Just a couple of years ago, the Chinese central government under President Xi Jinping implemented new regulations about religious practices. One of those rules forbade young people under the age of 18 to receive religious instruction. Now, ironically because of the lockdown of the city of Wuhan, where the pandemic of COVID-19 originated, that rule has pretty much gone out the window.
As in the United States and many other countries, religious people in China are not able to attend services in their churches, temples or mosques. Like their counterparts in the West, they are attending virtual services through the internet. And that is allowing much religious instruction to be given, without much apparent effort on the part of the government to block it.
Throughout a Lent that Shanghai-based writer Teresa Xiao characterized as being twice the length of its normal 40 days, due to the pandemic and imposed isolation, faithful Catholics “faced many difficulties, but they also experienced spiritual growth.”
“For weeks, most of the priests had to celebrate Mass on their own.
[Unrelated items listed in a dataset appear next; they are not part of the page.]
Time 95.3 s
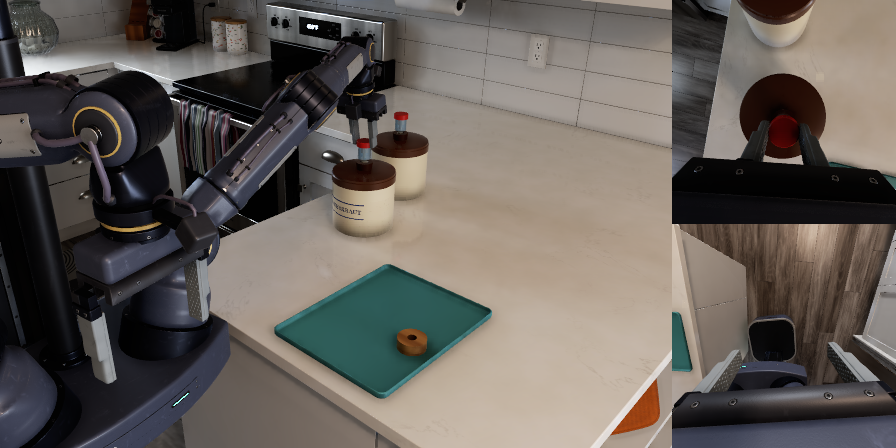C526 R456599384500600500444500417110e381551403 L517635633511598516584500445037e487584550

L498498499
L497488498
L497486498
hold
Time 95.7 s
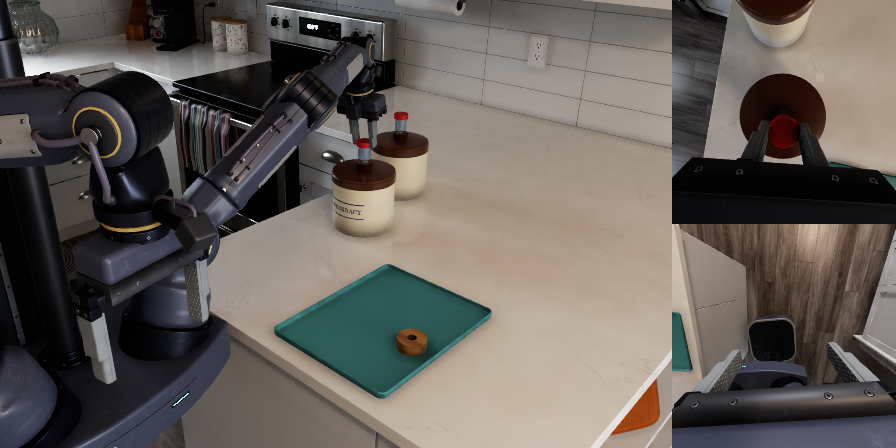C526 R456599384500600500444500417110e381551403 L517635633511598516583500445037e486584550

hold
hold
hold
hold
But on Sundays and holidays they tried to transmit the liturgy on Wechat [a Chinese app similar to WhatsApp] and the virtual participants were tens, hundreds and even thousands or hundreds of thousands,” Xiao wrote in AsiaNews, a publication of the Pontifical Institute for Foreign Missions (PIME). “This happened in many dioceses: Ningbo, Zhengding, Shanghai, Ningde, Beijing, Shantou, Liaoning, … The faithful tried to ‘participate’ in the Mass broadcast live not only from China, but also from other places: Hong Kong, Macao, Taiwan, the Philippines, Malaysia. Above all, they were able to attend the Mass and liturgies of the Easter Triduum celebrated by Pope Francis and broadcast by the Vatican.”
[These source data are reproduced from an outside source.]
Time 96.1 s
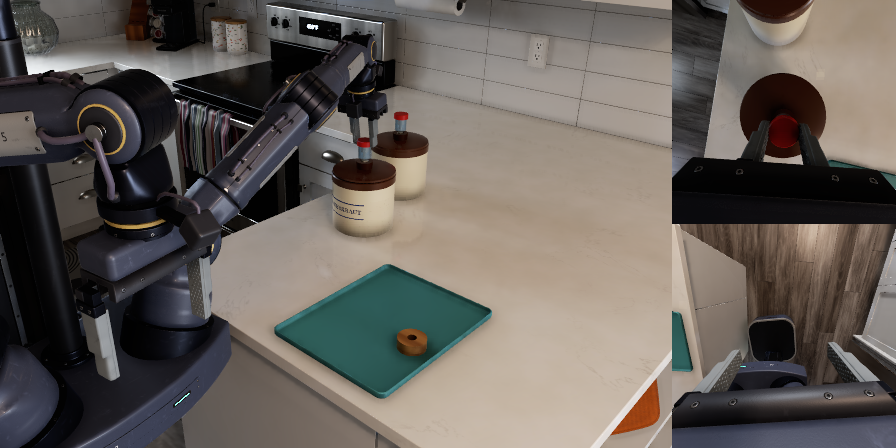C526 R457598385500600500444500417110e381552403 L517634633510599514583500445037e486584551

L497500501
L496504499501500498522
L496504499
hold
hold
Xiao said that although the pandemic led to the blockage of villages and neighborhoods beginning January 23, priests “did not stop their pastoral activity. They all had their own Wechat group, and thanks to this, thousands of people were able to receive videos and written material: Masses, homilies, biblical readings, prayers, articles, videos.
“This time was also important for families and for the religious education of their children,” she wrote. “In the absence of the weekly liturgy, families found ways to pray more often together, also having celebrations of the liturgy of the Word in which every Sunday in turn, the Gospel was explained, people sang, read. Several times, families have organized continuous Bible readings. Apparently among the books that the Chinese like most are the Book of Wisdom and the four Gospels.”
According to Xiao, families reported children studying and being formed in the faith from the Bible and from participating in the liturgy.
“During Holy Week, the quarantine was lightened, and so priests and nuns were able to go to visit the sick, to hear confessions, [and] to pray for the deceased of the pandemic,” Xiao wrote. “With Easter, we have seen hope reappear all over the world, even if still marked by the pandemic. Now we wait for the strength of the Holy Spirit: The Church grows more vibrant after every trial.”